Stanislav Kadmenski

—Si le parece podemos hablar ahora un poco sobre extraterrestres…

Lanzo el platillo sobre la mesa. Casi como si estuviera pidiendo limosna. Ha sonado a metal hueco, como el Yelmo de Mambrino rebotando contra la mesa de madera de una tasca castellana o un baquetazo mal sincronizado contra el platillo de una batería. Noto cierto desconcierto en su mirada. Un mohín de estupor. Me río un poco. Él carraspea serio. Frunce el entrecejo. Siento que le he decepcionado. «Otro periodista que viene a lo mismo», pienso que piensa. Su alegre disposición de ánimo se ha enfriado súbitamente, como un reactor nuclear apagado de improviso. Sigo hablando, pero me atropello, como si quisiera tapar el vacío cósmico en expansión que se impone entre nosotros. El giro ha sido muy brusco. Me aturullo un poco:

—Como ya le conté por teléfono, esta historia forma parte de mi infancia, la URSS era un misterio para nosotros, no sabíamos bien lo que ocurría en este país tan hermético y, de repente, aparece en los medios esta noticia, que en Vorónezh hubo un caso ovni, incluso hicieron dibujos…

Sin darle tiempo a responder, le enseño la fotocopia de la crónica de Sotillo. Mira la hoja. Guarda silencio. Estábamos hablando del escudo antimisiles, de Libia, de las dos guerras mundiales y el ovni cae como un jarro de agua fría. Sigo hablando yo.

—Los medios dijeron esto: que un ovni aterrizó en Vorónezh, que de la nave salieron gigantes con tres ojos, y un robot, y que uno de los niños fue hecho desaparecer por el disparo de uno de ellos…

Asiente con la boca cerrada.

—Mhm, mhm… Sí, sí, sí…

—¿Cuál era su trabajo en ese momento? ¿Recuerda aquel día? Tengo curiosidad por saber cómo recuerda toda esta historia. Este es el diario ABC, el más importante de España en ese momento. Incluso hicieron un dibujo. En los noticieros fue muy sonado. ¿Usted estaba aquí? ¿Cómo vivió aquel día…?

Empieza a hablar con un tono mucho más apagado.

—Me enteré por los rumores de amigos, conocidos y alumnos que circulaban por Vorónezh; se decía que en la orilla izquierda algo había aterrizado y que esto lo vio mucha gente. Esto es lo más interesante. Que los testigos fueron muchos. No fue una sola persona. Y después se dirigieron a mí oficialmente del rectorado. En nuestra cátedra hay biólogos y nos pidieron mirar lo que pasaba en este lugar. Y mis chicos, provistos de un dosímetro, llegaron a este lugar.

—¿Está el parque lejos de aquí?

—No, no muy lejos.
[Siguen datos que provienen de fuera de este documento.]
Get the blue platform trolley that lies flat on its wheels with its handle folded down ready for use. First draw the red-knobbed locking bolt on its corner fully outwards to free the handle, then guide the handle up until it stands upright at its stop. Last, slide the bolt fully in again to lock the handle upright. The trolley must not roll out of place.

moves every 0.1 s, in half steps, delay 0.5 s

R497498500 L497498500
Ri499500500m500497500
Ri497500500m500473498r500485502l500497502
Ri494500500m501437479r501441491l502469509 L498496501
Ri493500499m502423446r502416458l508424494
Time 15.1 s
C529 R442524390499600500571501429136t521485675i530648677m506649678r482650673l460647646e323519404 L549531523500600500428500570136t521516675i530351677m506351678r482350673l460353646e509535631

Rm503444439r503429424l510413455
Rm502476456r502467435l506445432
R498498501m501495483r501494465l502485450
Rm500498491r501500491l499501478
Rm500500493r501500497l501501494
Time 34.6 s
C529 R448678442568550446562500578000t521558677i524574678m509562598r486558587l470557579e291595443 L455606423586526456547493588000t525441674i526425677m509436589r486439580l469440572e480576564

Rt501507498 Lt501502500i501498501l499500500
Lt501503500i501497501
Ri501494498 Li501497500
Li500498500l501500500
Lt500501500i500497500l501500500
Al otro lado del puente. Mis chicos fueron allí con el dosímetro, fotografiaron las huellas, la arena, etcétera.

—¿Usted estuvo en el lugar?

—Yo no. Estuvieron mis expertos de laboratorio. Arrancaron muestras del terreno en los lugares donde aterrizó la nave, lo trajeron.

—Se dijo que quedaron grabadas en el suelo cuatro huellas romboides.
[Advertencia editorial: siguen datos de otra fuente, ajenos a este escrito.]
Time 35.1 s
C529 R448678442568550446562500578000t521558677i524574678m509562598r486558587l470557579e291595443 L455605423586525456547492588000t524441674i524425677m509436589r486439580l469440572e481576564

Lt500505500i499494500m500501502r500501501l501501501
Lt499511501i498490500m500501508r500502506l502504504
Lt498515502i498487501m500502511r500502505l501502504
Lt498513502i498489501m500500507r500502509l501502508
—No me acuerdo si fueron cuatro, pero lo que aterrizó lo vio la gente. Y quedaron huellas. Recogimos muestras. Tenemos un dosímetro potente e instrumental. Y comprobamos la radiactividad. Y en estas huellas no vimos ninguna radiactividad.

—En medios españoles se dijo, en un primer momento, que sí, que los niveles eran superiores.

—No. No había nada de eso. También llegaron los biólogos y también se llevaron muestras: miraron las bacterias, el mundo microbiano, puede que en busca de virus. Tomaron muestras del aire y lo analizaron en laboratorio, con microscopios.

El que está decepcionado ahora soy yo. Me esperaba algo más, alguna conclusión más inquietante, algún parámetro radiactivo fuera de la norma que le chocara entonces. Algo del tipo: «Aquellas partículas subatómicas se comportaban de forma inusual bajo el microscopio» o «esa aleación no se parecía a nada fabricado por la mano del hombre». Y no importa que no entendiera lo que dijera (¿hay microscopios capaces de ver átomos?). Mi periodista interior lo necesita. Así no hay forma de convencer a ningún editor de que una historia tiene gancho. En los prolegómenos del viaje llegué a imaginar que me mostraría un tubo de ensayo con tierra hollada por el ovni (como ese frasquito lleno de arena del cosmódromo de Baikonur que conservo en mi casa). En mis ensoñaciones más radiactivas y calenturientas llegué incluso a pensar que Kadmenski conservaría la misteriosa piedra roja de la que tanto se habló. Ahora entiendo que para alguien que ha pisado planicies carcomidas por cesio radiactivo de Chernóbil, aquellas muestras del Parque Sur debieron parecerle tan inofensivas como el puñado de arena de playa que mañana aplastará entre sus dedos. Sus chicos recogieron muestras del aire y del suelo, sí, pero tengo la sensación de que no removieron cielo y tierra.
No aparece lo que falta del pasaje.